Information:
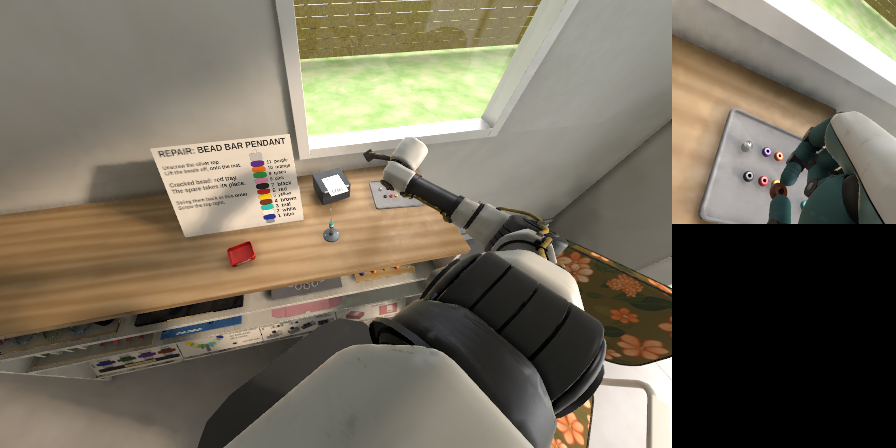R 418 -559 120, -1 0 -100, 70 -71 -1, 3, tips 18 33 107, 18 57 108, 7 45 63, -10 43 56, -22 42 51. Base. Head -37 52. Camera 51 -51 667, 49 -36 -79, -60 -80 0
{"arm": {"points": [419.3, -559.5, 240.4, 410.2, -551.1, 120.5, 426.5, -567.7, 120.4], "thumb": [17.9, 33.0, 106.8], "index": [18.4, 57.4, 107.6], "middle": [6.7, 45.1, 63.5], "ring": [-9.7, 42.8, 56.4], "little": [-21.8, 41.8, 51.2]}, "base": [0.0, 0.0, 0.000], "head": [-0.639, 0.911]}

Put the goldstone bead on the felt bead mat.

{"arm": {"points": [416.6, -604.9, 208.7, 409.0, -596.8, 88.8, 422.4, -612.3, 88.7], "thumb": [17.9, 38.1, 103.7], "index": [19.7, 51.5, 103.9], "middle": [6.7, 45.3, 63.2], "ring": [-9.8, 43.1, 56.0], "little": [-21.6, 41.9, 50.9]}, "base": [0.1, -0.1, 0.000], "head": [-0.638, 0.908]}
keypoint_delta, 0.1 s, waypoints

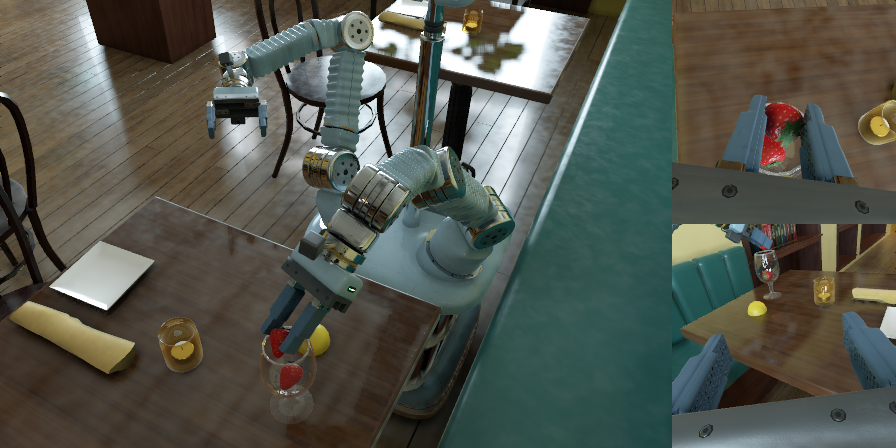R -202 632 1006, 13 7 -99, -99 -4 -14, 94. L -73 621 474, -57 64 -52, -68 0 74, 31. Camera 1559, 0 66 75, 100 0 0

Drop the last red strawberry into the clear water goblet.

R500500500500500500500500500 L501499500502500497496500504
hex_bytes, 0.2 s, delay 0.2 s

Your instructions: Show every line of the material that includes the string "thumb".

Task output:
{"arm": {"points": [419.3, -559.5, 240.4, 410.2, -551.1, 120.5, 426.5, -567.7, 120.4], "thumb": [17.9, 33.0, 106.8], "index": [18.4, 57.4, 107.6], "middle": [6.7, 45.1, 63.5], "ring": [-9.7, 42.8, 56.4], "little": [-21.8, 41.8, 51.2]}, "base": [0.0, 0.0, 0.000], "head": [-0.639, 0.911]}
{"arm": {"points": [416.6, -604.9, 208.7, 409.0, -596.8, 88.8, 422.4, -612.3, 88.7], "thumb": [17.9, 38.1, 103.7], "index": [19.7, 51.5, 103.9], "middle": [6.7, 45.3, 63.2], "ring": [-9.8, 43.1, 56.0], "little": [-21.6, 41.9, 50.9]}, "base": [0.1, -0.1, 0.000], "head": [-0.638, 0.908]}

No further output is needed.